Geological background

Teide volcano on Tenerife Island (Canary Islands, Spain) is the highest volcano (3718 m) of the Canarian archipelago, the volcanism of which is explained by controversial theories. Fissural eruptions shaped the oldest subaerial part of Tenerife (Old Basaltic Series) between 12 and 3.3 Ma. The central part of the island is occupied by the Las Cañadas edifice, at least 3.5 My old, and associated with a series of shallow magma chambers and to a series of collapses that produced one of the best exposed calderas in the world. The caldera is roughly elliptical, elongated EW and is 16 km x 9 km large. Its base lies at about 2000 m a.m.sl. and is closed off by a huge wall, visible for 27 km along the SW, S-SE and NE sectors.

Teide Volcano and Cañadas caldera photographed by ISS astronauts on
24 October 2002 from an altitude of 383 km. Image courtesy NASA.

A double stratovolcano has formed in the northern border of the Caldera over the last 0.15 Ma: the Teide-Pico Viejo system, characterized by a series of dome constructions and explosive destructions.
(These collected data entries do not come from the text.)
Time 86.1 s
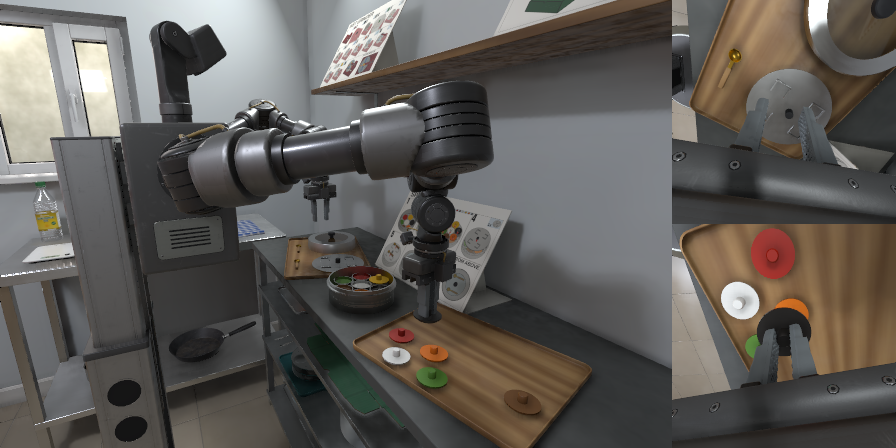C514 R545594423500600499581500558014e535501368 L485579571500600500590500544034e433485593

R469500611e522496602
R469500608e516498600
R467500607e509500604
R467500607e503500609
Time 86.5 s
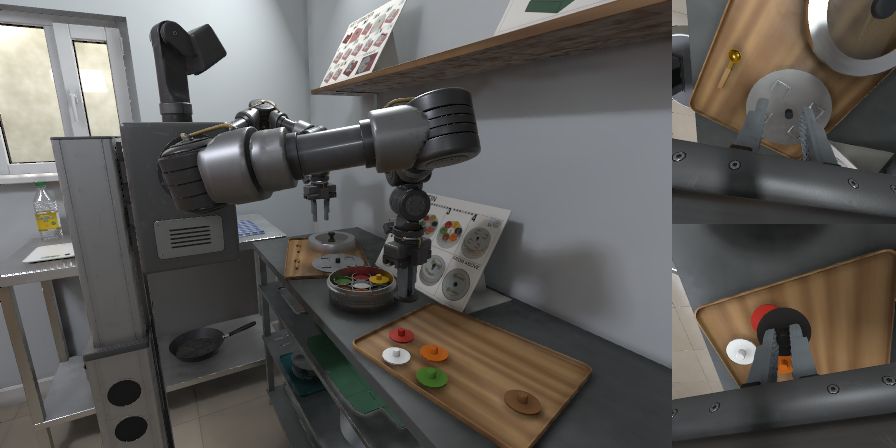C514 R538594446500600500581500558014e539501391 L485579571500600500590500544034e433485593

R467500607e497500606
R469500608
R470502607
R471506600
The two summits are separated by 2.5 km, the highest altitude (3718 m) corresponding to the youngest summit of Teide, an approximately circular cone with a basal diameter of about 5 km. Pico Viejo products, mafic to intermediate composition, occupy the western part of the Las Cañadas caldera, while Teide basaltic and phonolitic products are found in the central and northern part of the caldera, covering its northern slopes.

The subplinean eruption of Montaña Blanca, about 2000 years b.p., marks the latest phonolitic event on the southern Teide flank. Several minor eruptions have been recorded in historical time, involving basaltic magma. The last one occurred in 1909 in Chinyero, near Pico Viejo along the NW-SE ridge. Other historical eruptions include the Siete Fuentes, Fasnia, Arenas and Montaña Negra events in the short period of 1704-1706 and the Chahorra Volcano eruption, at the Teide southern slopes, in 1798.